La bibliothèque libre.
Robert Denoël (p. 125-129).


XIX


Chaque jour, vers une heure, Mme Fouassin poussait la porte du café. C’était une femme entre deux âges, nerveuse et efflanquée, qui fabriquait en chambre « l’article de Paris ». Elle demeurait un instant sur le seuil pour appeler ses chiens, deux bâtards qui ne la quittaient pas, puis elle allait s’asseoir devant une table, posait son sac, son fouet, son trousseau de clefs, et, tout en surveillant le repas de Lecouvreur, bavardait intarissablement.

« J’ai plus de goût à rester chez moi, disait-elle. Je fais que d’entendre tousser du matin au soir, comme à l’hôpital. (Son mari se mourait de tuberculose.) J’ai beau m’enfermer dans la salle à manger, il est toujours à m’appeler : « Lucie, donne-moi un mouchoir, Lucie donne-moi de la tisane, donne-moi ci, donne-moi ça. » Il pense qu’à lui comme tous les malades… Dame ! il souffre. Mais c’est bien son tour ; dans le temps, ce qu’il a pu être rosse avec moi. La nuit, je peux même plus fermer l’œil. J’en ai une déveine ! Par exemple, après le déjeuner, je passe la consigne à mon arpète et je vais faire un petit tour. Mettez-vous à ma place, madame Lecouvreur… Et puis, faut bien promener les cabots. »

Louise, à laquelle ce récit coupait l’appétit, approuvait, par complaisance.

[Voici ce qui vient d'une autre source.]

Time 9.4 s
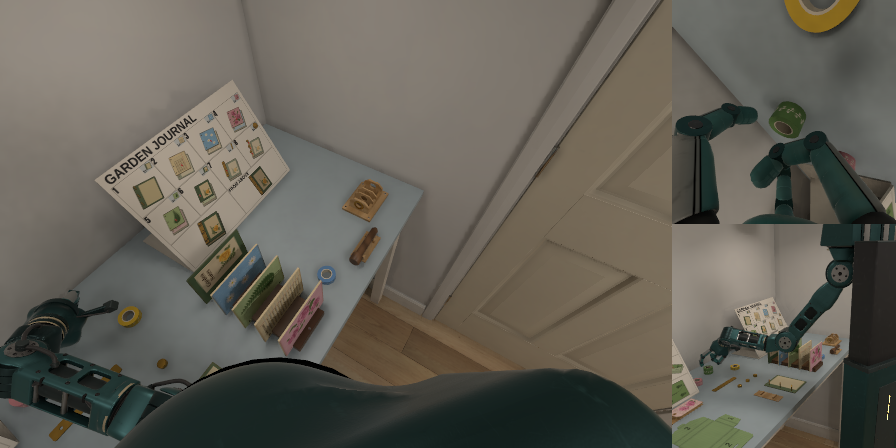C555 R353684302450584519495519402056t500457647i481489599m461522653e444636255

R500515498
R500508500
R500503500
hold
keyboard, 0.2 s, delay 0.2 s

— Bien sûr. On peut pas l’impossible.

— Oh, la, la ! Ça fait bientôt deux ans que ça dure, reprenait Mme Fouassin. Même qu’on y a bouffé nos quatre sous… Enfin, ça finira bien par finir un jour, faut l’espérer… Latouche n’est pas encore venu, patron ?

— Non. On ne l’a pas vu ce matin. Il a dû faire les Halles.

Mme Fouassin commandait un second café. Les chiens, après d’innombrables tours, se soulageaient sur le carrelage. Alors, Mme Fouassin se dressait.

« Saloperies ! Où est mon fouet… Kiki ! Colette ! » Elle tordait la bouche à chaque syllabe et prononçait « Tolette ». Elle prenait Kiki par la peau du dos et lui distribuait un semblant de correction. Puis elle continuait à bavarder avec Louise.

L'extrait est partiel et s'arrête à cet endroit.